Junte-se com o restante da comissão de investigação em uma sala, coloque tudo sobre a mesa e explique cada uma das evidências coletadas. Só então, parta para a descrição, em ordem cronológica separada por minutos de tudo o que aconteceu. E já estamos no segundo dia após o evento que originou a investigação.
Dúvidas devem ser resolvidas rapidamente.
Nesse momento, muitas dúvidas surgirão e elas devem ser esclarecidas rapidamente. Deixar para o dia seguinte ou para depois do final de semana comprometerá a qualidade do processo. Quando não houver dúvidas do que aconteceu e de como aconteceu, dá-se início à análise com a árvore de causas. Você pode usar 5 PQ ou espinha de peixe, mas eu prefiro a árvore de causas.
Contenha a ansiedade na identificação das causas.
Em qualquer um dos métodos de análise citados, o maior erro está na ansiedade ou pressa de terminar e chegar naquela causa que já se imagina que seja a correta. Isso faz com que pulemos etapas. Um exemplo:
Descrição sucinta do acidente: uma pessoa caminhava na calçada, tropeçou e caiu no chão.
Análise equivocada:

Uma análise mais adequada seria assim:

Essa segunda análise mais adequada e que, obviamente não chegou a fim, apontam causas relacionadas à alguns tópicos importantes:
1. Manutenção da calçada: o desnível foi reportado? Se foi reportado, qual a razão de não ter sido resolvido?
2. Andando rápido: por que saiu atrasado para pegar o fretado? O que foi que o atrasou?
3. Numa queda, temos o instinto de colocar a mão na frente para nos proteger. Por que ele estava com as mãos ocupadas com uma pasta e um livro?
Causas Sistêmicas & Gestão: calcanhar de Aquiles dos líderes.
Enfim, são diversas perguntas que podem estar relacionadas à gestão e aspectos organizacionais e de liderança que não aparecem na primeira análise. Se um evento tão banal pode englobar tanta coisa importante, imagine um acidente em que temos fatores relacionados à permissão de trabalho, bloqueio de energia perigosa e uso de ferramentas, tudo ao mesmo tempo.

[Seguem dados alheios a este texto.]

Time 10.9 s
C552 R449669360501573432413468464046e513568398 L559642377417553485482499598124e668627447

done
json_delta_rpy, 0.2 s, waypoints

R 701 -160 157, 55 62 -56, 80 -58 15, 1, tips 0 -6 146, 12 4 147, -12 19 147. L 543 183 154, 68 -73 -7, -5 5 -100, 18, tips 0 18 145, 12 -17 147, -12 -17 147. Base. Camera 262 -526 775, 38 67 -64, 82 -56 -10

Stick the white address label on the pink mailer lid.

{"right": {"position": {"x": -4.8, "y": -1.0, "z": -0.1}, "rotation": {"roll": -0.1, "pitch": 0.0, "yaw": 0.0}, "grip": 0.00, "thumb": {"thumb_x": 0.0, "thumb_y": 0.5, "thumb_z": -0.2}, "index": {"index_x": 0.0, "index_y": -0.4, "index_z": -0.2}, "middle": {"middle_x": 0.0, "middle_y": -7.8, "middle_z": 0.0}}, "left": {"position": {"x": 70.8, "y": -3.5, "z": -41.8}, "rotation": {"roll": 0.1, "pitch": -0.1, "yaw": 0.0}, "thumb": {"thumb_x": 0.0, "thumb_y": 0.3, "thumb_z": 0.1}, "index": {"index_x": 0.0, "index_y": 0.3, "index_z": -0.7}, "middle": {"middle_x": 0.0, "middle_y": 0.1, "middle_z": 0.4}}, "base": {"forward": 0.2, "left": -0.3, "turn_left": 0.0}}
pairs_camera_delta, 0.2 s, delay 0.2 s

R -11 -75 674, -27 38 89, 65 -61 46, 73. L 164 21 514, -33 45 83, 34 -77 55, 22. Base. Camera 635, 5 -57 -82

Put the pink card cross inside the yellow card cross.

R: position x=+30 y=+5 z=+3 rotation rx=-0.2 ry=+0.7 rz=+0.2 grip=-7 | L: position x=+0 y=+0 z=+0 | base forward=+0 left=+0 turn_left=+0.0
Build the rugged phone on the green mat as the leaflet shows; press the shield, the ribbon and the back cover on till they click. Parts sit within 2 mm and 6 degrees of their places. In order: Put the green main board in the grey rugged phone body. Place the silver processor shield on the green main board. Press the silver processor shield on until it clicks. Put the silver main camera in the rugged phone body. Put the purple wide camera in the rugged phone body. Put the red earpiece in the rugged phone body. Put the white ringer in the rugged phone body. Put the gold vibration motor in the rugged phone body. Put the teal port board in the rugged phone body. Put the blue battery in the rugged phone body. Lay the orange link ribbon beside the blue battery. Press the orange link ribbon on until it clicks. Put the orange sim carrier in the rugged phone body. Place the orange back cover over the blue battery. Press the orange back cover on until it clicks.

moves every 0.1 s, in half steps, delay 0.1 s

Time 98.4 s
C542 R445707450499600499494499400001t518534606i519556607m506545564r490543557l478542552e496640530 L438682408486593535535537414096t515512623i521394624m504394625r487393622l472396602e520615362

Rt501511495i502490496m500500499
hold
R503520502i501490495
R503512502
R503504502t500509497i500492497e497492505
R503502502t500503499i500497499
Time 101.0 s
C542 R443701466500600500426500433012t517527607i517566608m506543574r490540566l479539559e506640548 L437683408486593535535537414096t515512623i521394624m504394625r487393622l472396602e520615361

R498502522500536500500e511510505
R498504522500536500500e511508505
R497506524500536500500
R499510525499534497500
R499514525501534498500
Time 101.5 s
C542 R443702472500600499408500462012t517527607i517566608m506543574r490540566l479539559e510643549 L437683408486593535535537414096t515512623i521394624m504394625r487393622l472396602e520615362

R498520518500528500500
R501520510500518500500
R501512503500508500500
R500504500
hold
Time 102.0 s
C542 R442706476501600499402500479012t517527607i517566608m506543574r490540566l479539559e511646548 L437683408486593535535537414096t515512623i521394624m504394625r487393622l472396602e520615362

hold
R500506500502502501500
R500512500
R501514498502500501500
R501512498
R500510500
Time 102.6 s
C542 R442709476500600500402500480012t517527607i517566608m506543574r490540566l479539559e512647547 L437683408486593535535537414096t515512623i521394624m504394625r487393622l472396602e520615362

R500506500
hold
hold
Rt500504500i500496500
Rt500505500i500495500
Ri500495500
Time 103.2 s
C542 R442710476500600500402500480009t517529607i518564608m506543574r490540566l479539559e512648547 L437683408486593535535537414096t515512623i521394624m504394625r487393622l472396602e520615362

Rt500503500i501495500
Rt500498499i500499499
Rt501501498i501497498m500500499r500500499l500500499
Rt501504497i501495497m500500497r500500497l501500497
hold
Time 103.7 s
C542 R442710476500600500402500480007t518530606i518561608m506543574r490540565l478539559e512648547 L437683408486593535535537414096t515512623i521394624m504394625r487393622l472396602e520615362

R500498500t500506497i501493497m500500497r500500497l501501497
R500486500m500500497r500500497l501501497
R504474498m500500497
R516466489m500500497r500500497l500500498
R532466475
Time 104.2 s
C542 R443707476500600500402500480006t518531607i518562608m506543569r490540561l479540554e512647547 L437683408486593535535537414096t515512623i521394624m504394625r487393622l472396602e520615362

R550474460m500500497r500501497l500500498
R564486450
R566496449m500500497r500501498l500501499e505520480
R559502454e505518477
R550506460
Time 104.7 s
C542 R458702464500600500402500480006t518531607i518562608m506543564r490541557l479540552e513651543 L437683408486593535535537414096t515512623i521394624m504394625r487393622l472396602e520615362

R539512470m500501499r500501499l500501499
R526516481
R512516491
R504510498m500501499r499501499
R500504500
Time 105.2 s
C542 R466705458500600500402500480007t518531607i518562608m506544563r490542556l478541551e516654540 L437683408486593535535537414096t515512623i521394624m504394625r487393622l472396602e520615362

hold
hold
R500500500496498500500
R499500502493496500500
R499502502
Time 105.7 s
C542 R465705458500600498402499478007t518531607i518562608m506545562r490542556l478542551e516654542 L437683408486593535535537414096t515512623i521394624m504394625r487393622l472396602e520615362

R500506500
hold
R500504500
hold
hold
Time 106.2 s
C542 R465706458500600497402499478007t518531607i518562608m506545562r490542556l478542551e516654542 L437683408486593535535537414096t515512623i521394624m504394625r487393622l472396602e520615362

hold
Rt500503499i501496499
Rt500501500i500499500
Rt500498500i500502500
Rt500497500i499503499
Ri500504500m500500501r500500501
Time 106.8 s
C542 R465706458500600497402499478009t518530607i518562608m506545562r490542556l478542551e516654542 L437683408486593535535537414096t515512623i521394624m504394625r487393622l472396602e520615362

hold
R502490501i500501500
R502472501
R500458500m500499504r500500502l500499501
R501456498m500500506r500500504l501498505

Capacitação prática em técnicas de análise de causas.
Para alcançar um primor na análise de causas é preciso, antes de tudo, que a equipe responsável seja treinada em técnicas de análise de desvios e com muito exercício prático.
Cultura imatura, líderes imaturos, análise deficiente.
Outro aspecto importante que leva à análises de acidentes ruins é o envolvimento da gestão e da liderança nas causas. Quando a análise é bem feita, as causas identificadas são sistêmicas e relacionadas à gestão, ou seja, acaba-se por apontar para deficiências na gestão dos líderes. E em organizações com cultura de segurança imatura, sabemos que existe uma tendência de autopreservação da liderança. Portanto, é difícil esperar uma análise de acidente de qualidade vinda de uma equipe imatura em cultura de segurança.
É razoável que, ao mesmo tempo em que se desenvolvem nos líderes as competências para realizarem boas investigações e análises, também se preocupe em desenvolver competências associadas à disciplina operacional, liderança pelo exemplo e conceito de dono.